Review: DIY Taxidermy with Charlie Tuesday Gates

It is 8pm on the night before Halloween and I am spending it in a dingy basement with a woman who plays with the dead for a living. Here I am enveloped by air perfumed with incense sticks, but these only thinly camouflage the stench of lifeless flesh that prepares to firmly fasten itself to my nostrils over the course of the evening.

I marvel at taxidermist Charlie Tuesday Gates’ dead animal assemblages arranged on a display table as the seating area begins to swell with guests. She calls these abject creations her “sculptures” and tonight they are up for grabs as £5 raffle ticket prizes. I am both fascinated and repelled simultaneously as the confrontation of all that is dead forces me into a reflexive state; I cannot allow myself to get too comfortable being a voyeur of the deceased. To find pleasure in another’s misfortune stabs at the moral makeup of what it is to be human. I am wholly repulsed yet my stare goes on.
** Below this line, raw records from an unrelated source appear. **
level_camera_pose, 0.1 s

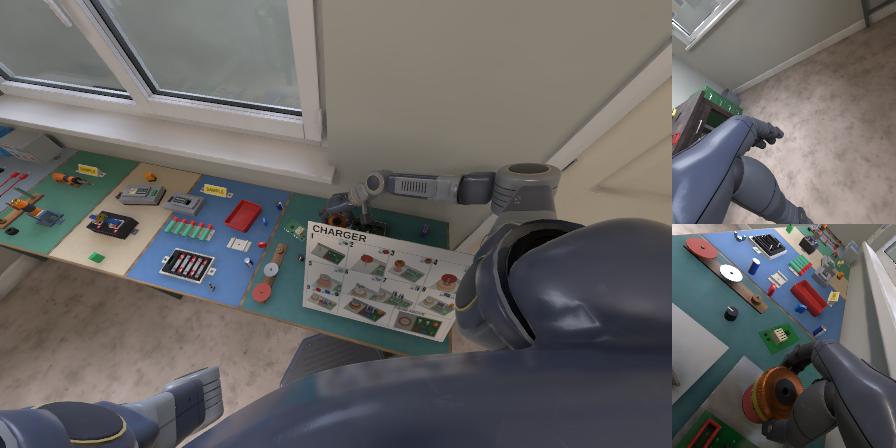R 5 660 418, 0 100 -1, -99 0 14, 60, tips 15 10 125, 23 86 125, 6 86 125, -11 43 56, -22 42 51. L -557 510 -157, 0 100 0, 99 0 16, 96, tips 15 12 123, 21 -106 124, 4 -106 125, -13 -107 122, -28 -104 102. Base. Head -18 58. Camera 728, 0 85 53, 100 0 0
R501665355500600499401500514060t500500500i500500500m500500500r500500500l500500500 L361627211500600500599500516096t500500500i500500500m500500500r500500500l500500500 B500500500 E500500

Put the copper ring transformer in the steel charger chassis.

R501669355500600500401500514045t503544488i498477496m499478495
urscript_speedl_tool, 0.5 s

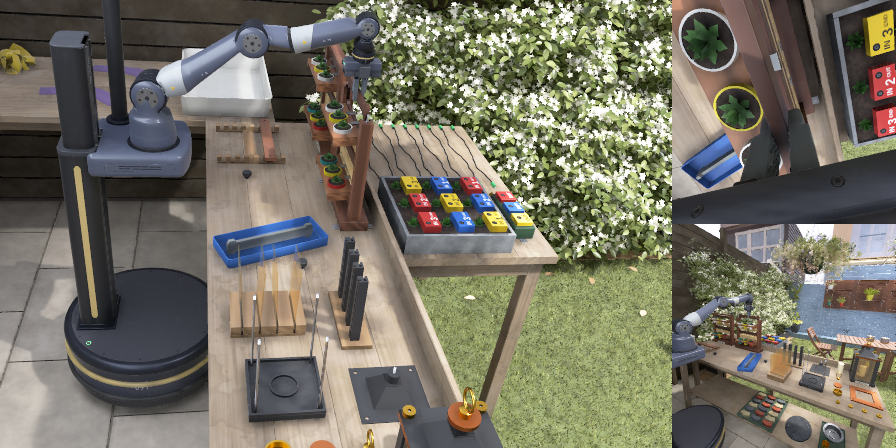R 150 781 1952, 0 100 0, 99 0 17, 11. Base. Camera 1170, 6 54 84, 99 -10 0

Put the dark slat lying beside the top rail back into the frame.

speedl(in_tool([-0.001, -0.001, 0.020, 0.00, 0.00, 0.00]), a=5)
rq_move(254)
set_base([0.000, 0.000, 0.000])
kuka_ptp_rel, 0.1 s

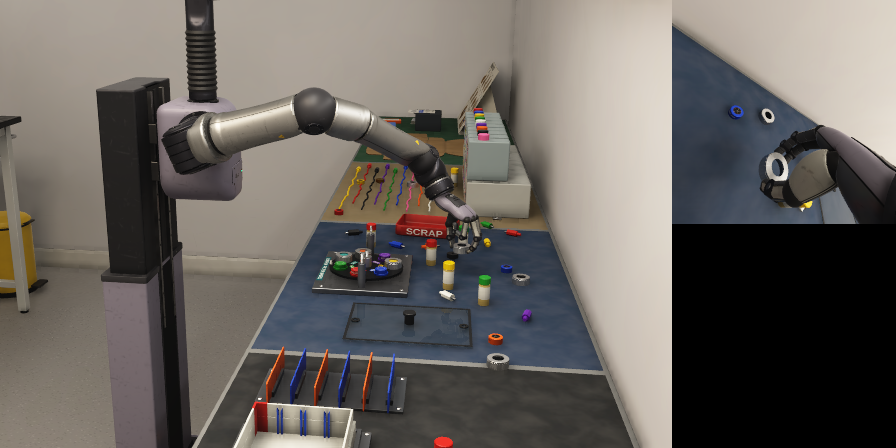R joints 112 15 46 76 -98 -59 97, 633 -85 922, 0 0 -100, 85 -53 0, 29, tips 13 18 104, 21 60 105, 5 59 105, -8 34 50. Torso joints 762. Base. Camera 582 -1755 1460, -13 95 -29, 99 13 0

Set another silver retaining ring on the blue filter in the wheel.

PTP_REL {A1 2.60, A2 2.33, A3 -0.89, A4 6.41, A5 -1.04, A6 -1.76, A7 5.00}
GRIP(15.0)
I let my eyes meander over the fissures of the dead animals’ matted feathers, dull furs and mangled claws. I feel self conscious as I cannot help but consume this sight. It is as though I am stuck in a freeze frame with these animals, strung up between two beats of the heart. I stare at limbs that have resigned in the fight for life and left trapped in a scene of perpetual struggle. In the mind’s eye I see the legs of the poor drowned squirrel frantically jostle around and his stomach squirm as it floods with water. I look to the fox’s pained expression and see his parted mouth baring teeth lined like jagged white railings protecting a tongue about to curl around one last ball of oxygen. The torture these animals must have experienced in their last moments makes my heart want to bleed.

Charlie_Gates_Spindle

As Charlie pulls out a curved blade and several flaccid squirrels for audience volunteers to skin she confirms the brutal reality behind her animal finds  – victims of roadkill, rubbish heap discoveries and bodies dumped by wasteful food industries. She makes it clear she is a vegan having witnessed the brutal way animals are killed for our dinner table delights, not to mention the way others are beaten by their owners and left to rot. Perhaps this is why, when Charlie announces that the skinning of her own departed pet cat is to take the limelight, I actually feel somewhat reassured. At least this one died of love. However, through the sound of skin splitting and bones cracking under pliers as she wrestles to rip fur from flesh you may question what kind of “love” this is. I urge you to see her side.

It seems our encounter with death is exacerbated by its visual representation as in all other instances we systematically rid it from sight. It burns to ash, it is scattered, it goes underground, it decomposes. Then we move on. A dead body is not compatible with our ritual pretence at finding the elixir of eternal life. We perform this through building a complex obstacle course of prescription tablets, surgery procedures, hygiene regulations and the next food faddism and lay it all out for the grim reaper hoping he will trip. But in the end he will always come and the truth is we are scared. So to be presented with death on a platter here tonight as it boldly pronounces its dark reality over these carcasses forces us into a dialogue that some of us are simply not prepared to have. One couple in the audience get up and leave. Thankfully Charlie can push the gloom aside.

With an ability to remodel death into something not to be feared but loved instead she lets us into the world of making use of lost lives and forgotten memories – and I think the cat Douglas is our access point. We discover he has been frozen for fifteen years ahead of the taxidermy and in her words is “waiting patiently for resurrection”. As though a funeral the demonstration begins to amass ceremonial value through the sharing of photographs and treasured memories. I even start to imagine the stand from which Charlie speaks at become a pulpit. Here taxidermy is a moment of rebirth and she seems excited about the prospect of a reunion with the lost friend.

Now I would be a liar to tell you that the process does not make me squeamish or not want to retch at the smell of exposed insides, but I am convinced the thought of it will soon ebb away. What will remain is the honour of witnessing Douglas being delivered into the next form of life. Focus on this and there lies something beautiful; the rest is merely a by-product.